The topic of emergency preparedness can be quite overwhelming, over the next few weeks I’ll be covering different aspects of how individuals and families can be more prepared for some emergencies. Emergency preparedness is a practical, low cost insurance policy. Just like car, home, or renters insurance, we may never need it, but that doesn’t lessen its importance.

From the comments on Stocking the Emergency Pantry:

Any suggestions on what to keep in a pantry – especially for a vegetarian? I grew up in earthquake ville and we just keep canned food and water for three days. I have no idea what a real pantry should have!

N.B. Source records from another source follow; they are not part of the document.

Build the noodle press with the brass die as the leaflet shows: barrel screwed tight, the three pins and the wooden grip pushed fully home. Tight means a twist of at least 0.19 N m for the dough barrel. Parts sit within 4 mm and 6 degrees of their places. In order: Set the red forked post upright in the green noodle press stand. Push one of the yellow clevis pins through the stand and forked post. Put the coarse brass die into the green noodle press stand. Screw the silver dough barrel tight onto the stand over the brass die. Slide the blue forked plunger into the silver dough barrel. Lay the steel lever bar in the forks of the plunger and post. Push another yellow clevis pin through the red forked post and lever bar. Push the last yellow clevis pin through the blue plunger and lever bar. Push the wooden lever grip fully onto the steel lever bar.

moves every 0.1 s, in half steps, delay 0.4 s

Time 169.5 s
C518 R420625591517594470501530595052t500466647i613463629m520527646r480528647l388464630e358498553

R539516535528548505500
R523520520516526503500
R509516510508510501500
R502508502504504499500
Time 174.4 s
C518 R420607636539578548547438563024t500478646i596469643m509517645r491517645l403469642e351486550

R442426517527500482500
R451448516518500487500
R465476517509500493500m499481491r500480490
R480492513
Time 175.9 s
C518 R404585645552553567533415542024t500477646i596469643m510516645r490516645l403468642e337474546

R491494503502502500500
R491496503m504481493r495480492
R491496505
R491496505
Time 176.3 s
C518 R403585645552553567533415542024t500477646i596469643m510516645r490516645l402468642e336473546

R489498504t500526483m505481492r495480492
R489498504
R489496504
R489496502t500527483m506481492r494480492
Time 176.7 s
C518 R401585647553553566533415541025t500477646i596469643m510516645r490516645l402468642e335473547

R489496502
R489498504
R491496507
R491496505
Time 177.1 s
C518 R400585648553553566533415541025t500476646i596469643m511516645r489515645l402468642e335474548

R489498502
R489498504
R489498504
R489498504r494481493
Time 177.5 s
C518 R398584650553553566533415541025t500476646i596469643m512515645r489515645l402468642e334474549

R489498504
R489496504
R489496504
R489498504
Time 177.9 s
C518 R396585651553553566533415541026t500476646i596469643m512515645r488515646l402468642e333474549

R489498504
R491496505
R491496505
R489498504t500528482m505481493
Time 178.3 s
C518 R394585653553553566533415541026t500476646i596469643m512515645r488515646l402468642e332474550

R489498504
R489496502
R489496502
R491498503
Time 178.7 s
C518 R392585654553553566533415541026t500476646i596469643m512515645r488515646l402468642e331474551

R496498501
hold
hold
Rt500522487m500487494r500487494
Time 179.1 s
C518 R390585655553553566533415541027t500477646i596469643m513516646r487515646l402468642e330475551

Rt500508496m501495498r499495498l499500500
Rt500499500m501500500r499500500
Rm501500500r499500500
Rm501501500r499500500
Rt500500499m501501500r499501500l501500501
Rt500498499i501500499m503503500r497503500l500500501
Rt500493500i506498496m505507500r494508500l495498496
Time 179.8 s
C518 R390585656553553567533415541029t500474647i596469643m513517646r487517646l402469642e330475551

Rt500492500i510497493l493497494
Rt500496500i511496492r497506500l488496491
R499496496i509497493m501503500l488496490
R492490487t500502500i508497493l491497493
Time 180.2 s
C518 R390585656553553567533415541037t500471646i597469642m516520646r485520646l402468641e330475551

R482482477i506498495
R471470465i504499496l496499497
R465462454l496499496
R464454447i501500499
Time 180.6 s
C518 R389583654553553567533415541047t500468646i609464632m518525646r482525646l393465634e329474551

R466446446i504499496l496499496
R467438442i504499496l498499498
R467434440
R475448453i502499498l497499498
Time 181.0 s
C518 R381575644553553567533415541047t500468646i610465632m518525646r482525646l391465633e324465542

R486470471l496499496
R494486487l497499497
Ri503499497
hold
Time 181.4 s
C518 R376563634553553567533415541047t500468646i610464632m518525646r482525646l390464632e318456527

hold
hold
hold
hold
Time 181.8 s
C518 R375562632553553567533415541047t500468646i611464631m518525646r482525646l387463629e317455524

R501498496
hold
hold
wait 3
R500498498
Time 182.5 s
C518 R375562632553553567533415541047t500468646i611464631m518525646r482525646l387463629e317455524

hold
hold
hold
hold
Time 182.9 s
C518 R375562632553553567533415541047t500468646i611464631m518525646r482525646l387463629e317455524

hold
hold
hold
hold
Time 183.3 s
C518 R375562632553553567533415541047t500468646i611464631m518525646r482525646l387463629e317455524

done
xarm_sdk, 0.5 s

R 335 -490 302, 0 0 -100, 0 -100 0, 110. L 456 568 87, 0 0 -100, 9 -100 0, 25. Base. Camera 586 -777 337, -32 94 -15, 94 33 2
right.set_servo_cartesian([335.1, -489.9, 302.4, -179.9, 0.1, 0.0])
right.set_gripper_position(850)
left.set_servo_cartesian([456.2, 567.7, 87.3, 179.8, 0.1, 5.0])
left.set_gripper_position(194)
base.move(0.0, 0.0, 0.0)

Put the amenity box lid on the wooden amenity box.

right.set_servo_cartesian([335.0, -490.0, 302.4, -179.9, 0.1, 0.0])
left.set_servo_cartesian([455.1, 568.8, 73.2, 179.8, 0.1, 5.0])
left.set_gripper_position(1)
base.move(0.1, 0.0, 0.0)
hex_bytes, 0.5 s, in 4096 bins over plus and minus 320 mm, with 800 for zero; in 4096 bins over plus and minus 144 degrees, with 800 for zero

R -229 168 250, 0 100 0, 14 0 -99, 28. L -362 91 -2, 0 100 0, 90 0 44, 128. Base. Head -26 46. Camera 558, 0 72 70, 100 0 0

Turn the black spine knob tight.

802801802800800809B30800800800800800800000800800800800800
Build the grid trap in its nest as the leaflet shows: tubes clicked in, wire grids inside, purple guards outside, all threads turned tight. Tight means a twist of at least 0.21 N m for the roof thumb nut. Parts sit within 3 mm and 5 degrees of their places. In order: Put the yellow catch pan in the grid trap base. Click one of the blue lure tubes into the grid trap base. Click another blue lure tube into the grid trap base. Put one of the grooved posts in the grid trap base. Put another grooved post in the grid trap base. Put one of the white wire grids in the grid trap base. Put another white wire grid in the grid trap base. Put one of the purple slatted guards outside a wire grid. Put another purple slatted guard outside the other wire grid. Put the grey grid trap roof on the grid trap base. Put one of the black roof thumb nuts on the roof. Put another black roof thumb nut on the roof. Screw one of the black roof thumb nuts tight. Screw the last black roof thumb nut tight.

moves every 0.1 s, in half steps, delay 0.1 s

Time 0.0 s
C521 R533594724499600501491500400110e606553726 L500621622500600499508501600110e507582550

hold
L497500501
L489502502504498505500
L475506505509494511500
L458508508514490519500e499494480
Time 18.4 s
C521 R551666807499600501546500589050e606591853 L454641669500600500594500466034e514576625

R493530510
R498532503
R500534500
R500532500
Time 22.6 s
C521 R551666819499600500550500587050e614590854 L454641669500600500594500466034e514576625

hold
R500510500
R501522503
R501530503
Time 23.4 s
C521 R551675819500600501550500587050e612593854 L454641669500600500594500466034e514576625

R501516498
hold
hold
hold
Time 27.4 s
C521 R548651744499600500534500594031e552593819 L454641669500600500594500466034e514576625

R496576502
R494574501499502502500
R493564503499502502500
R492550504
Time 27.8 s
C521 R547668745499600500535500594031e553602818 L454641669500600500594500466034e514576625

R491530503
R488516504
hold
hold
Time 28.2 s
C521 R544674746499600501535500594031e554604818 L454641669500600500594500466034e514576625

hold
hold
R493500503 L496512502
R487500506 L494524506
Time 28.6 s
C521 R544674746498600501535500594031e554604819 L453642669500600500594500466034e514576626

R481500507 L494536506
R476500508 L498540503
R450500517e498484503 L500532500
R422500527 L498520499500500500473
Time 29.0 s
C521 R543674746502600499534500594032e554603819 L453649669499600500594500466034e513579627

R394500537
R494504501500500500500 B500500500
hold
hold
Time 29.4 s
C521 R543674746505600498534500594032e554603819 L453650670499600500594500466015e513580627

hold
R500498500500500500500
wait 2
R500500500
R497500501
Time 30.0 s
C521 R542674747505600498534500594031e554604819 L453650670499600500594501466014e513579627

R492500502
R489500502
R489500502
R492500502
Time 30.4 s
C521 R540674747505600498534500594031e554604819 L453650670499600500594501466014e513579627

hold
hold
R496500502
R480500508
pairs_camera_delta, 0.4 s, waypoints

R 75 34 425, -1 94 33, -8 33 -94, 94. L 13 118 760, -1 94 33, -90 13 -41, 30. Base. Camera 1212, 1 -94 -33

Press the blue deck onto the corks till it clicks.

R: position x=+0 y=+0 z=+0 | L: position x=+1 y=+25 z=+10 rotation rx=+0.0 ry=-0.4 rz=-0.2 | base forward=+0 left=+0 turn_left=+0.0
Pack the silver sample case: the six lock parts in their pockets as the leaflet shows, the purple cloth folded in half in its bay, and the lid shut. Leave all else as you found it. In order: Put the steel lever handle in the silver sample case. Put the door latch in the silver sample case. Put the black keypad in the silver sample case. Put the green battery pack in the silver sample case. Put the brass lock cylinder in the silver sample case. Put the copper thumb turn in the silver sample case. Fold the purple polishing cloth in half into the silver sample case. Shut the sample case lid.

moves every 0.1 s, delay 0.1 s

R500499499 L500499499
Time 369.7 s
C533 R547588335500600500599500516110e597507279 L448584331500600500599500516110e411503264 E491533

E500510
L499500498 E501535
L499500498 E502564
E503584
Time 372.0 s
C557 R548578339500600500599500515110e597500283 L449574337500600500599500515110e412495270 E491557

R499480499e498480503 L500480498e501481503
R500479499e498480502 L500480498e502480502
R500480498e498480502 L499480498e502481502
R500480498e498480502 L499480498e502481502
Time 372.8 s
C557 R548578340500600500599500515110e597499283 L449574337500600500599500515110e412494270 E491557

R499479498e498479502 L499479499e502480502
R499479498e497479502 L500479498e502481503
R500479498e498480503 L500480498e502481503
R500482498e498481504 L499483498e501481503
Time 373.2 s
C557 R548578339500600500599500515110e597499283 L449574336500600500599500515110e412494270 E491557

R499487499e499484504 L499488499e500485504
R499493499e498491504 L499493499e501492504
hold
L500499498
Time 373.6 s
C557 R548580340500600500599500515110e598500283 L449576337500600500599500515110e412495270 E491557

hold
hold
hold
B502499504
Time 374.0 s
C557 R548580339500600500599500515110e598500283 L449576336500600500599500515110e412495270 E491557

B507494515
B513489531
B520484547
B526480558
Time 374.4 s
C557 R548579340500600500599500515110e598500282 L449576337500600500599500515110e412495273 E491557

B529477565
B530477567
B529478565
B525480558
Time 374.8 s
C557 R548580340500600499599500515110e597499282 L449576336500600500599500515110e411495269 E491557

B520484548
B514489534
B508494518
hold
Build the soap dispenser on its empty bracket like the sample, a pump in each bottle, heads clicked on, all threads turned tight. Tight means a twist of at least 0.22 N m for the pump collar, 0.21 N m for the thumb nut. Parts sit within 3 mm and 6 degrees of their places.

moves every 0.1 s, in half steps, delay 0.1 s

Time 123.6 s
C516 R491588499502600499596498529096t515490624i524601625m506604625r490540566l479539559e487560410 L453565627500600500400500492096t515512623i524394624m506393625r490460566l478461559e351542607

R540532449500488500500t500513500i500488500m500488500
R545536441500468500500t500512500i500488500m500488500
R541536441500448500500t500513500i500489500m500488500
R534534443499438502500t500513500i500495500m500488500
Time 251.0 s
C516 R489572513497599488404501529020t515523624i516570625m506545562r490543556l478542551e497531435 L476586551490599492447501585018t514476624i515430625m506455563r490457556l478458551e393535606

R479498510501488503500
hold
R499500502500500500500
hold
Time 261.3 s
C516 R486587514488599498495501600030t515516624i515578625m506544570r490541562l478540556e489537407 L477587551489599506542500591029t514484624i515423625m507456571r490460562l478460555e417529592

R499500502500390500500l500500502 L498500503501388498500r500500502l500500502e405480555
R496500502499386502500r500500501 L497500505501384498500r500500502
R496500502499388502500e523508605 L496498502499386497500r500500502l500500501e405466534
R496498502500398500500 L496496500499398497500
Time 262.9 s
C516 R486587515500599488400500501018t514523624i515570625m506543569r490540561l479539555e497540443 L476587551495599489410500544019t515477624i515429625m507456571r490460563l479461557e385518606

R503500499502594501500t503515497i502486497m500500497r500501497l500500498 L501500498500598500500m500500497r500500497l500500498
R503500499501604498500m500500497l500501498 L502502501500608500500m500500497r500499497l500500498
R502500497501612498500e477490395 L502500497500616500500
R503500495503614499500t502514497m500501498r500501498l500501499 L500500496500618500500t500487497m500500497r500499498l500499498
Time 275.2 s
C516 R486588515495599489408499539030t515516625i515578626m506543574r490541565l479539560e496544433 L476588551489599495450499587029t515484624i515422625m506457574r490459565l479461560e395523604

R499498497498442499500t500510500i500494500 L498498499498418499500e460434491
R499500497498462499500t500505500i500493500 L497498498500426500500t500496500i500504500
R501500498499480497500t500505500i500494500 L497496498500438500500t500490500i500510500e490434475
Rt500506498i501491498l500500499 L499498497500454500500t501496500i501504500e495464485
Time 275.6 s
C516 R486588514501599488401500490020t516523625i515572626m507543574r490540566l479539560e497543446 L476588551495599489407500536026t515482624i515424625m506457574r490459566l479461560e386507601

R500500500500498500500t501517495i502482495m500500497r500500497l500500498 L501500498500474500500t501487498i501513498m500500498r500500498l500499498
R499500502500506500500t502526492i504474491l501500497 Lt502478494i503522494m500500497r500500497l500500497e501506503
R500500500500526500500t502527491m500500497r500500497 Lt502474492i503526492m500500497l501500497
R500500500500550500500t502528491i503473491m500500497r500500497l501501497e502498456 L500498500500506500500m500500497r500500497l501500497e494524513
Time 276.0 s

Yes, that would be helpful, all you ever hear is canned food. What kinds of canned food? If I’m desperate enough I’ll eat anything, but from a planning standpoint something other than canned fruit and tuna would be good.

Heather says:

Since many homes have electric ranges (stoves) and many apartment dwellers are not allowed to store a grill on their patios or balconies,  today’s list is comprised of options that don’t require any heating at all. It is not the optimal scenario. Apartment dwellers should at least own a small grill or camp stove for emergency situations. The list below is intended for the pantry only. Homes should also have a black-out kit consisting of flashlights, batteries, crank radio, etc. The next installment will cover ideas for shelf-stable foods that must be heated.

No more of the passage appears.